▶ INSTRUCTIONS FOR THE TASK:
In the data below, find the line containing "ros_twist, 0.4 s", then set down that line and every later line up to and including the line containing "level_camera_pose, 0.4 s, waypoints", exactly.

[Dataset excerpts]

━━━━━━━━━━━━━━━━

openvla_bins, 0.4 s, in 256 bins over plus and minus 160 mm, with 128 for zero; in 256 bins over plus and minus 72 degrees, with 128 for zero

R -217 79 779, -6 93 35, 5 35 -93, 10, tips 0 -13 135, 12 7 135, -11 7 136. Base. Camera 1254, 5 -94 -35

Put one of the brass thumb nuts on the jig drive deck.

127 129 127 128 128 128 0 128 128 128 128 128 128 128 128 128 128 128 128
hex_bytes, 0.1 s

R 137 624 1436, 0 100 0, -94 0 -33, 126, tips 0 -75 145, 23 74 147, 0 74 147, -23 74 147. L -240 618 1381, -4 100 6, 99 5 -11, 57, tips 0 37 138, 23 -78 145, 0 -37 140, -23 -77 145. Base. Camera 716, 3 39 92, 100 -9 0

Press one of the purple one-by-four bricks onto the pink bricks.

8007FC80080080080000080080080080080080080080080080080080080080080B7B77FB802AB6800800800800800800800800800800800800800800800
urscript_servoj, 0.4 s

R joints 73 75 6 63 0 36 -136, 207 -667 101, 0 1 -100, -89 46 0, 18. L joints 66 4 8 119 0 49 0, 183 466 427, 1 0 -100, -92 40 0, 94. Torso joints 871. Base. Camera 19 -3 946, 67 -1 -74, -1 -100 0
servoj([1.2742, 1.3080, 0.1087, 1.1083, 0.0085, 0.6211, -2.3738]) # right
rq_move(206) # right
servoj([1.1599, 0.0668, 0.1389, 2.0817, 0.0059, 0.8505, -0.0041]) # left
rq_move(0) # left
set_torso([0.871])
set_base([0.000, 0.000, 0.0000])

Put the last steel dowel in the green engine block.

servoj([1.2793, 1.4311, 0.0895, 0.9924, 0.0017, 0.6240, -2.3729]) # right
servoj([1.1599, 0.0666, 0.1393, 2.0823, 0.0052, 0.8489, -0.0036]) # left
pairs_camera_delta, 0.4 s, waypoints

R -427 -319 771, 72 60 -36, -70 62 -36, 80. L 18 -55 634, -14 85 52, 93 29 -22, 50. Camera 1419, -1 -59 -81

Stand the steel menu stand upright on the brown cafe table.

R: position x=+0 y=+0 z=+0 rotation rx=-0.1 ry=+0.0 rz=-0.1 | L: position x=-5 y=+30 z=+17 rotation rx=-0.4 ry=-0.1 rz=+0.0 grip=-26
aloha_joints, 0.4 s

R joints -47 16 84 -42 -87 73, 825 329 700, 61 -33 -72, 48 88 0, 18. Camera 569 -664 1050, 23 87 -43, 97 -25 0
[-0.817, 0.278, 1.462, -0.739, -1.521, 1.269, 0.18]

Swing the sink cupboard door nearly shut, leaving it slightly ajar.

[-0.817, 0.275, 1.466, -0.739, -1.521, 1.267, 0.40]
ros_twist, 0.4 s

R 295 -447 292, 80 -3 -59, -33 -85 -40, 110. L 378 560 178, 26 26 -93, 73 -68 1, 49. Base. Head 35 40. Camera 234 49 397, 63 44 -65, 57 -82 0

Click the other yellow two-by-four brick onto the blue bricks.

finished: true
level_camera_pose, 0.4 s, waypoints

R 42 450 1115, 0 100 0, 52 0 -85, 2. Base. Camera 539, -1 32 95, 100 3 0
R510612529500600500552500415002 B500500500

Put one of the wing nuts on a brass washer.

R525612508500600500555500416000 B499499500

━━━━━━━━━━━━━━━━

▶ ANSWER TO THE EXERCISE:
ros_twist, 0.4 s

R 295 -447 292, 80 -3 -59, -33 -85 -40, 110. L 378 560 178, 26 26 -93, 73 -68 1, 49. Base. Head 35 40. Camera 234 49 397, 63 44 -65, 57 -82 0

Click the other yellow two-by-four brick onto the blue bricks.

finished: true
level_camera_pose, 0.4 s, waypoints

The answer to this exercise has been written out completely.